This review first appeared in the Sunday Star-Times, 18th January 2015
It gives one an uneasy feeling when a film like American Sniper opens in the US on Christmas Day. It’s a double-spaced, large font biopic of Chris Kyle, the Navy SEAL sniper who earned the legend “the most lethal sniper in US military history” after he notched up more than 160 kills during four tours of Iraq. As unsavoury as that may sound, you need a Kyle in your battle because he’s the one who picks off the bad guys who are out to get your (good – obviously) guys. The bowing and scraping by Kyle’s fellow troops at the frontline demonstrates how lauded he was.
As directed by Clint Eastwood (still in the game at age 84), Kyle’s trajectory from gun-toting Texan son of a no-nonsense father to appalled patriot as planes fly into the Twin Towers is a pretty by-numbers account.
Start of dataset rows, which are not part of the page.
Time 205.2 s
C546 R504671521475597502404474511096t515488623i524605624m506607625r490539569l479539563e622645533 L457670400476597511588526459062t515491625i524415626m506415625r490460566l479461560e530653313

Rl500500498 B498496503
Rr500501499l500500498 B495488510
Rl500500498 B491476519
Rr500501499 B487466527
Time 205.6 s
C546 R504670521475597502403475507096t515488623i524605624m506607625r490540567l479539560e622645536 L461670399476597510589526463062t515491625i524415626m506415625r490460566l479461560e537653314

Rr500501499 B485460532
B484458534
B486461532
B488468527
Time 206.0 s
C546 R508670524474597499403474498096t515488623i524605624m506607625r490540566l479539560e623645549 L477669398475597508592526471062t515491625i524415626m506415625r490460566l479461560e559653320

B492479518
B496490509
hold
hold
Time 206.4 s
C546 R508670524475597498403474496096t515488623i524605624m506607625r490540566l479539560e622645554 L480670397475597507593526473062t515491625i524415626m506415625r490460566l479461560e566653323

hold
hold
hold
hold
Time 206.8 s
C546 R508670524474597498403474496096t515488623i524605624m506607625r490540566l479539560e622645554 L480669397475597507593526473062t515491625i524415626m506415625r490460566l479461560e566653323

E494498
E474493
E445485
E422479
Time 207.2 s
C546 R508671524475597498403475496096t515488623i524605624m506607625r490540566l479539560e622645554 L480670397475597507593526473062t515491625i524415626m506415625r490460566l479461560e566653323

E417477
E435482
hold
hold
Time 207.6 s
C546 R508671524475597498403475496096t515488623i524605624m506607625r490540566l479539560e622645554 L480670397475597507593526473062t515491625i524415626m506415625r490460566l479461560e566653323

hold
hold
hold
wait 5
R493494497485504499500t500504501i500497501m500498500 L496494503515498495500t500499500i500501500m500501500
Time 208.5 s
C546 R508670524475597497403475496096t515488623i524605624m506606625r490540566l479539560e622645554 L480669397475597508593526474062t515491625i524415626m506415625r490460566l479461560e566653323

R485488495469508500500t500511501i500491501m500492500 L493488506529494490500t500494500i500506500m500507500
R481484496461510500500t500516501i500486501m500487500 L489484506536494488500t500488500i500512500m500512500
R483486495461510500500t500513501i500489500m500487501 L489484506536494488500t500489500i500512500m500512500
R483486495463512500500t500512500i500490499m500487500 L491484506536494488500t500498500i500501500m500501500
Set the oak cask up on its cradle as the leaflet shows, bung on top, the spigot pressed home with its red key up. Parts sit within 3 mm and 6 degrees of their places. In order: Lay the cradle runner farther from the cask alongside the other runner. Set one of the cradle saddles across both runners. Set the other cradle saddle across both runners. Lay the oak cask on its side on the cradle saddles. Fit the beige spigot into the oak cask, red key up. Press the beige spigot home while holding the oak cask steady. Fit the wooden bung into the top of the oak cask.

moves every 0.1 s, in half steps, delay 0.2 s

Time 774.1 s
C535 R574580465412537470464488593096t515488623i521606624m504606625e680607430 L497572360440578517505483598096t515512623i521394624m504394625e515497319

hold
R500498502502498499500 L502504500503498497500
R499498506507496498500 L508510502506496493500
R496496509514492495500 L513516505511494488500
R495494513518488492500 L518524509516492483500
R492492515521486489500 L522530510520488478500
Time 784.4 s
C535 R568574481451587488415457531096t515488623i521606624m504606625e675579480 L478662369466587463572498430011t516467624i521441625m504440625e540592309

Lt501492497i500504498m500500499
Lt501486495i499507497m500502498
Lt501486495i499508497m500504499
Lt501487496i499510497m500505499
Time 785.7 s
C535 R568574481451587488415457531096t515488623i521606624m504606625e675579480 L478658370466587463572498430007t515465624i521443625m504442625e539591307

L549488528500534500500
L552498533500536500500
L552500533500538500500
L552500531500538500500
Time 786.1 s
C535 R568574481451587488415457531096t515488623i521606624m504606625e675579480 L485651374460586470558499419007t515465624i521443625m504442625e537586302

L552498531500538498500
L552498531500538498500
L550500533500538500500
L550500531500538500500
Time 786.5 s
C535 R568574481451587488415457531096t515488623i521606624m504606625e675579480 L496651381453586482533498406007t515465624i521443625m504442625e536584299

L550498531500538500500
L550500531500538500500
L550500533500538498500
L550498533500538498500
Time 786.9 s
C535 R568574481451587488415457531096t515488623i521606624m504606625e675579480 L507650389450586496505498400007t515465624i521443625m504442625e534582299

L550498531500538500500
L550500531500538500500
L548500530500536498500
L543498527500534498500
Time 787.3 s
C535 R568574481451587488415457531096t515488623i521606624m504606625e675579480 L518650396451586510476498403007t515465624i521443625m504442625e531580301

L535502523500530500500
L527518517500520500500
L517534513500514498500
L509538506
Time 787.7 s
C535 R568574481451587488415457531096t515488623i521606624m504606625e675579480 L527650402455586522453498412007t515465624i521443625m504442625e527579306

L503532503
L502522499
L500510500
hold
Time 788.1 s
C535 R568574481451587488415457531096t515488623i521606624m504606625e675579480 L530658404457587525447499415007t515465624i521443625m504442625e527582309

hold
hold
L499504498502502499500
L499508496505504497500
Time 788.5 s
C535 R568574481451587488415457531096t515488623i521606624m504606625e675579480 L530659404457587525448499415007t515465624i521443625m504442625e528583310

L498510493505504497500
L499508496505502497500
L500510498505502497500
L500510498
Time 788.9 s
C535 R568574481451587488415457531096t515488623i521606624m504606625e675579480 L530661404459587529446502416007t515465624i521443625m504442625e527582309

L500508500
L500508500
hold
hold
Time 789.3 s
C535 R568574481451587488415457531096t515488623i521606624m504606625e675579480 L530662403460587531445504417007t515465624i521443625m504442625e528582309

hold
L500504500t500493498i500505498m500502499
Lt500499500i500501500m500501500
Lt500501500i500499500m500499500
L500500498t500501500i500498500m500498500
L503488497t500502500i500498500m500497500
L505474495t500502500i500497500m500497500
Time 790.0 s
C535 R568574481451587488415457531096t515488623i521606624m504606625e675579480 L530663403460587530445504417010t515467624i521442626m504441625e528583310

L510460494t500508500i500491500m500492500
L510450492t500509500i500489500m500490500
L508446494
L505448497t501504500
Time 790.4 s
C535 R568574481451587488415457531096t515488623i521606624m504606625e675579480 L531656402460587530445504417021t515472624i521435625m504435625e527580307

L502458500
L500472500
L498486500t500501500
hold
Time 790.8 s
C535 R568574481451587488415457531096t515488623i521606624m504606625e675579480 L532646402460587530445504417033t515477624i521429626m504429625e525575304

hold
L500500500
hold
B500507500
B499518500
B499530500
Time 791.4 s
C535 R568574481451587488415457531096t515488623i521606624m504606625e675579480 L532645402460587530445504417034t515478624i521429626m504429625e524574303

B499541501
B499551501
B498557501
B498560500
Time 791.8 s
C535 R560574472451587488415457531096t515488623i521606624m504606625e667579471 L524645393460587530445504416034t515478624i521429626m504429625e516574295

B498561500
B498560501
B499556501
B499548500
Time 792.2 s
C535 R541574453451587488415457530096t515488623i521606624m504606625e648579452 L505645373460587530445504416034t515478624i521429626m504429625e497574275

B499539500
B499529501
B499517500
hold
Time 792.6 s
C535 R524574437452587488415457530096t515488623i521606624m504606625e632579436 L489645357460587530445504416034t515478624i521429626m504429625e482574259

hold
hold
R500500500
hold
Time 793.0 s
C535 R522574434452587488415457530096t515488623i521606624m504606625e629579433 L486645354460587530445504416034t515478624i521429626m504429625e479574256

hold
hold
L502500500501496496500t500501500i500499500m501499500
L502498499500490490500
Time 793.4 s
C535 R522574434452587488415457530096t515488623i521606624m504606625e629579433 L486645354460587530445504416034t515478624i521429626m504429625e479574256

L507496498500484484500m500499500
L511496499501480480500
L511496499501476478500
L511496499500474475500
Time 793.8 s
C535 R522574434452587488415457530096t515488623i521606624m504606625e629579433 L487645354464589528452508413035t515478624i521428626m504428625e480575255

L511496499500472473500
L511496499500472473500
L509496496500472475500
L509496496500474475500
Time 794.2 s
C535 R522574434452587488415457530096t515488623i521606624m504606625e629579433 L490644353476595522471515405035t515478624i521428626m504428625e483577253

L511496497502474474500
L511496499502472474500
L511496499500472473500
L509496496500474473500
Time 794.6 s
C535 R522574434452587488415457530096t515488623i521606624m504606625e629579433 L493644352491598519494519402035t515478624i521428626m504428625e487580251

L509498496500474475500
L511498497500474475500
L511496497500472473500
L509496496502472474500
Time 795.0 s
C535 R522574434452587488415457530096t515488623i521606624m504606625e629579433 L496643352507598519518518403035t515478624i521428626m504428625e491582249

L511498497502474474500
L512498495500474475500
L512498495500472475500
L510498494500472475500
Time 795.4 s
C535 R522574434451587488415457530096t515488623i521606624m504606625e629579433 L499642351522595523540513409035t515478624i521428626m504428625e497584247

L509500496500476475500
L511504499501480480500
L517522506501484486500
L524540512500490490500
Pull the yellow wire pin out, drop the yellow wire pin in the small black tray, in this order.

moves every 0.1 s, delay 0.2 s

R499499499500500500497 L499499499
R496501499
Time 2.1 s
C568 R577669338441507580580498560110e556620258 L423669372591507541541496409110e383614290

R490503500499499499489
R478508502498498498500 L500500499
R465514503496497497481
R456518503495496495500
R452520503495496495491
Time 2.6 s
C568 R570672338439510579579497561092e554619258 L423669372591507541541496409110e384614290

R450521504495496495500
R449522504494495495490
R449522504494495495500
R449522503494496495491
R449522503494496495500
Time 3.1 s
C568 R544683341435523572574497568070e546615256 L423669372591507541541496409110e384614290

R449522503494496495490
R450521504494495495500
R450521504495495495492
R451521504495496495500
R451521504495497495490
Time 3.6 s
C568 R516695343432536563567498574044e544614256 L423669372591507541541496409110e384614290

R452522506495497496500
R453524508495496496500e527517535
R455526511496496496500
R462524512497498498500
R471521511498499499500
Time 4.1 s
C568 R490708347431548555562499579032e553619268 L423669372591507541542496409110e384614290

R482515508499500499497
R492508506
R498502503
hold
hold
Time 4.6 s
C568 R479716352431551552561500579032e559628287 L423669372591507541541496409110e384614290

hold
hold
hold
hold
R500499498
Eastwood is an all-American, flag-flying, meat-and-three-vege filmmaker, and although some scenes dip into the excitement inevitable in a Middle Eastern Conflict Movie, American Sniper is largely routine and unaffecting.
Eastwood has had a long career behind the camera, with the odd winner (Million Dollar Baby) amongst a stream of solid stories which all fall short of extraordinary. (If Mystic River is the exception in this sea of blandness, it’s entirely down to Sean Penn’s performance.)
Bradley Cooper, regular Oscar nominee and Hollywood flavour du jour, performs admirably as the stocky-necked Kyle, simple-minded in his determination to fight for his country and then paralysed by undiagnosed PTSD on each return from duty. Cooper is great, to the extent we believe his Kyle to be a man with a good side (loving husband to Sienna Miller’s pained brunette, caring if not effusive father of two) as well as a keen eye and trigger finger. But Kyle’s inner torment must be explained to us, time and again, through Miller’s fruitless criticism. We’ve seen this all before in the far superior Homeland. We’ve also seen much more gripping battle scenes in nearly every Iraq/Afghanistan War movie from The Hurt Locker to Restrepo.
This uncomplicated movie is complicated by its complete moral ambiguity. Granted, Eastwood isn’t telling us to applaud or abhor Kyle’s actions. Unfortunately, neither does he give us anything to care about.
I can’t speak for homeland Americans, but New Zealand audiences may be unmoved by the patriotism of Kyle’s exploits. Three well-edited set-pieces scarcely quicken the pulse, and because our “hero” and his “baddies” are so one-dimensional, we are left with nothing and no one to invest in.